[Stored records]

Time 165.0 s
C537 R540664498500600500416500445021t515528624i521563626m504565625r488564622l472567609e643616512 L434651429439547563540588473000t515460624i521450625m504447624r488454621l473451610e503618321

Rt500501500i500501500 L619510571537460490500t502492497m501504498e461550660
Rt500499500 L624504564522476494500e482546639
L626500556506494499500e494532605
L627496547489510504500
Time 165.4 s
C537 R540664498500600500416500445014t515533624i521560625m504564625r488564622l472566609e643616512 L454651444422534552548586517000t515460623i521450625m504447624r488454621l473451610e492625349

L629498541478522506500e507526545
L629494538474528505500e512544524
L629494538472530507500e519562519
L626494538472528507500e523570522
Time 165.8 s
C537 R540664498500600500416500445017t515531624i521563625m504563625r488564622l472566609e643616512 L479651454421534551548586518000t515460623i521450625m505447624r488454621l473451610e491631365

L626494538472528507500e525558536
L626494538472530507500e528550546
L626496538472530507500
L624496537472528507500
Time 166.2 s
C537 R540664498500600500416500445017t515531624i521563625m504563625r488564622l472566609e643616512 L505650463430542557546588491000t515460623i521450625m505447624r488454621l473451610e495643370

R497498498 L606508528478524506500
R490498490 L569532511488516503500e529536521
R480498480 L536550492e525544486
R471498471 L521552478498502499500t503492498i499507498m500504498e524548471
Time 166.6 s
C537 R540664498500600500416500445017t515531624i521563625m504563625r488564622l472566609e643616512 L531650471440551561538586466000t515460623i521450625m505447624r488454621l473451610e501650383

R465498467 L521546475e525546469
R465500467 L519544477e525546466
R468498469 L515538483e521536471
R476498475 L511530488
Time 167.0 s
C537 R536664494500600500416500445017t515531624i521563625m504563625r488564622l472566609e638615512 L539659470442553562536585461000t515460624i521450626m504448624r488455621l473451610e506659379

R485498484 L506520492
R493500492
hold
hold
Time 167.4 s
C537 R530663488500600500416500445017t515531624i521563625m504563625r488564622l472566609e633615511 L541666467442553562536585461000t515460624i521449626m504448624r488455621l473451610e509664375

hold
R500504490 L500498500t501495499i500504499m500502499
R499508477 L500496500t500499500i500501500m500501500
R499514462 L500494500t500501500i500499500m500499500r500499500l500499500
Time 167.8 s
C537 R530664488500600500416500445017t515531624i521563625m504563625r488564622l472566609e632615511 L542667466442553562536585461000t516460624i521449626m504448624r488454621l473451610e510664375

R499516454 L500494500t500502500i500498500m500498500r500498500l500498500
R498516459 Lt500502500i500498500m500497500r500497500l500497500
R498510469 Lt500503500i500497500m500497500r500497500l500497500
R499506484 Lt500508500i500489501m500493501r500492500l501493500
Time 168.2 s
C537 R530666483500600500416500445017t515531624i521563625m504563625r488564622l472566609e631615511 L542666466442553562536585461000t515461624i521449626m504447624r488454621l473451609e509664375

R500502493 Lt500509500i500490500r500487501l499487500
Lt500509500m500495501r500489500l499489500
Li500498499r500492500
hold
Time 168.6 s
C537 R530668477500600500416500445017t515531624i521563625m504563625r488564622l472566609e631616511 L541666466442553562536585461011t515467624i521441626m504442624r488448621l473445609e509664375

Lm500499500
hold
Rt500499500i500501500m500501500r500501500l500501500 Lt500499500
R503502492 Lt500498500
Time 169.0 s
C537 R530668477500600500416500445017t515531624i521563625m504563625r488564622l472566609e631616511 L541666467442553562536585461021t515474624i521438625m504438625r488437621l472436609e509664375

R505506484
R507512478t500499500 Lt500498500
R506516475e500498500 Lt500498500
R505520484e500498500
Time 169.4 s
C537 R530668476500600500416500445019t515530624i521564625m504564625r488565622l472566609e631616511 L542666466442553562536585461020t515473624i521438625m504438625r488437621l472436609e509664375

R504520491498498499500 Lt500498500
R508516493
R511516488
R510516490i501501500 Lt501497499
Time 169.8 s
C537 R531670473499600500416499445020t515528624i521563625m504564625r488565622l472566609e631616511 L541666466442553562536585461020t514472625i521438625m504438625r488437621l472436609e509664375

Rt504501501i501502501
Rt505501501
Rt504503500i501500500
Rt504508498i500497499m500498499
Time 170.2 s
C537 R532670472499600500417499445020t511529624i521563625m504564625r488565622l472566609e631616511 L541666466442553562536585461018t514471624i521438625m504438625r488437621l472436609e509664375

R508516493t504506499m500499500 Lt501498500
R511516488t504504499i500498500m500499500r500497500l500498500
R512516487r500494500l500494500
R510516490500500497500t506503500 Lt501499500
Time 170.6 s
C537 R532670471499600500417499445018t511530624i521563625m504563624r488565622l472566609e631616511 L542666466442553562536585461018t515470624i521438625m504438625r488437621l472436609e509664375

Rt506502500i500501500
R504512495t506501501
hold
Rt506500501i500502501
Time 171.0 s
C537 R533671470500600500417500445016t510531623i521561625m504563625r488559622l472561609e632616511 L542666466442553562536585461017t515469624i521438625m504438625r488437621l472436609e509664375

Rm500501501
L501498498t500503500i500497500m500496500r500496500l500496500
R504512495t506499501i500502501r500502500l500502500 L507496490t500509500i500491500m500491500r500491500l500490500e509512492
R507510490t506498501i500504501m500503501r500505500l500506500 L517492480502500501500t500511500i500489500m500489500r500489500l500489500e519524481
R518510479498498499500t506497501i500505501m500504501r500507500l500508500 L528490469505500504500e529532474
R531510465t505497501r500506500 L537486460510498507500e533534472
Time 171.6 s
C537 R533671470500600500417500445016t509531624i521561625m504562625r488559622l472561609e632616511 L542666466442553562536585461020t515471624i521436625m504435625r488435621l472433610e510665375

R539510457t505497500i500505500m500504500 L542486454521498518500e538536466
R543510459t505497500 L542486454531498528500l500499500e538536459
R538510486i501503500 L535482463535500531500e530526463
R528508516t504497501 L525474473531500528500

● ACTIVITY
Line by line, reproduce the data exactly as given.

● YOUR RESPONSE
Time 165.0 s
C537 R540664498500600500416500445021t515528624i521563626m504565625r488564622l472567609e643616512 L434651429439547563540588473000t515460624i521450625m504447624r488454621l473451610e503618321

Rt500501500i500501500 L619510571537460490500t502492497m501504498e461550660
Rt500499500 L624504564522476494500e482546639
L626500556506494499500e494532605
L627496547489510504500
Time 165.4 s
C537 R540664498500600500416500445014t515533624i521560625m504564625r488564622l472566609e643616512 L454651444422534552548586517000t515460623i521450625m504447624r488454621l473451610e492625349

L629498541478522506500e507526545
L629494538474528505500e512544524
L629494538472530507500e519562519
L626494538472528507500e523570522
Time 165.8 s
C537 R540664498500600500416500445017t515531624i521563625m504563625r488564622l472566609e643616512 L479651454421534551548586518000t515460623i521450625m505447624r488454621l473451610e491631365

L626494538472528507500e525558536
L626494538472530507500e528550546
L626496538472530507500
L624496537472528507500
Time 166.2 s
C537 R540664498500600500416500445017t515531624i521563625m504563625r488564622l472566609e643616512 L505650463430542557546588491000t515460623i521450625m505447624r488454621l473451610e495643370

R497498498 L606508528478524506500
R490498490 L569532511488516503500e529536521
R480498480 L536550492e525544486
R471498471 L521552478498502499500t503492498i499507498m500504498e524548471
Time 166.6 s
C537 R540664498500600500416500445017t515531624i521563625m504563625r488564622l472566609e643616512 L531650471440551561538586466000t515460623i521450625m505447624r488454621l473451610e501650383

R465498467 L521546475e525546469
R465500467 L519544477e525546466
R468498469 L515538483e521536471
R476498475 L511530488
Time 167.0 s
C537 R536664494500600500416500445017t515531624i521563625m504563625r488564622l472566609e638615512 L539659470442553562536585461000t515460624i521450626m504448624r488455621l473451610e506659379

R485498484 L506520492
R493500492
hold
hold
Time 167.4 s
C537 R530663488500600500416500445017t515531624i521563625m504563625r488564622l472566609e633615511 L541666467442553562536585461000t515460624i521449626m504448624r488455621l473451610e509664375

hold
R500504490 L500498500t501495499i500504499m500502499
R499508477 L500496500t500499500i500501500m500501500
R499514462 L500494500t500501500i500499500m500499500r500499500l500499500
Time 167.8 s
C537 R530664488500600500416500445017t515531624i521563625m504563625r488564622l472566609e632615511 L542667466442553562536585461000t516460624i521449626m504448624r488454621l473451610e510664375

R499516454 L500494500t500502500i500498500m500498500r500498500l500498500
R498516459 Lt500502500i500498500m500497500r500497500l500497500
R498510469 Lt500503500i500497500m500497500r500497500l500497500
R499506484 Lt500508500i500489501m500493501r500492500l501493500
Time 168.2 s
C537 R530666483500600500416500445017t515531624i521563625m504563625r488564622l472566609e631615511 L542666466442553562536585461000t515461624i521449626m504447624r488454621l473451609e509664375

R500502493 Lt500509500i500490500r500487501l499487500
Lt500509500m500495501r500489500l499489500
Li500498499r500492500
hold
Time 168.6 s
C537 R530668477500600500416500445017t515531624i521563625m504563625r488564622l472566609e631616511 L541666466442553562536585461011t515467624i521441626m504442624r488448621l473445609e509664375

Lm500499500
hold
Rt500499500i500501500m500501500r500501500l500501500 Lt500499500
R503502492 Lt500498500
Time 169.0 s
C537 R530668477500600500416500445017t515531624i521563625m504563625r488564622l472566609e631616511 L541666467442553562536585461021t515474624i521438625m504438625r488437621l472436609e509664375

R505506484
R507512478t500499500 Lt500498500
R506516475e500498500 Lt500498500
R505520484e500498500
Time 169.4 s
C537 R530668476500600500416500445019t515530624i521564625m504564625r488565622l472566609e631616511 L542666466442553562536585461020t515473624i521438625m504438625r488437621l472436609e509664375

R504520491498498499500 Lt500498500
R508516493
R511516488
R510516490i501501500 Lt501497499
Time 169.8 s
C537 R531670473499600500416499445020t515528624i521563625m504564625r488565622l472566609e631616511 L541666466442553562536585461020t514472625i521438625m504438625r488437621l472436609e509664375

Rt504501501i501502501
Rt505501501
Rt504503500i501500500
Rt504508498i500497499m500498499
Time 170.2 s
C537 R532670472499600500417499445020t511529624i521563625m504564625r488565622l472566609e631616511 L541666466442553562536585461018t514471624i521438625m504438625r488437621l472436609e509664375

R508516493t504506499m500499500 Lt501498500
R511516488t504504499i500498500m500499500r500497500l500498500
R512516487r500494500l500494500
R510516490500500497500t506503500 Lt501499500
Time 170.6 s
C537 R532670471499600500417499445018t511530624i521563625m504563624r488565622l472566609e631616511 L542666466442553562536585461018t515470624i521438625m504438625r488437621l472436609e509664375

Rt506502500i500501500
R504512495t506501501
hold
Rt506500501i500502501
Time 171.0 s
C537 R533671470500600500417500445016t510531623i521561625m504563625r488559622l472561609e632616511 L542666466442553562536585461017t515469624i521438625m504438625r488437621l472436609e509664375

Rm500501501
L501498498t500503500i500497500m500496500r500496500l500496500
R504512495t506499501i500502501r500502500l500502500 L507496490t500509500i500491500m500491500r500491500l500490500e509512492
R507510490t506498501i500504501m500503501r500505500l500506500 L517492480502500501500t500511500i500489500m500489500r500489500l500489500e519524481
R518510479498498499500t506497501i500505501m500504501r500507500l500508500 L528490469505500504500e529532474
R531510465t505497501r500506500 L537486460510498507500e533534472
Time 171.6 s
C537 R533671470500600500417500445016t509531624i521561625m504562625r488559622l472561609e632616511 L542666466442553562536585461020t515471624i521436625m504435625r488435621l472433610e510665375

R539510457t505497500i500505500m500504500 L542486454521498518500e538536466
R543510459t505497500 L542486454531498528500l500499500e538536459
R538510486i501503500 L535482463535500531500e530526463
R528508516t504497501 L525474473531500528500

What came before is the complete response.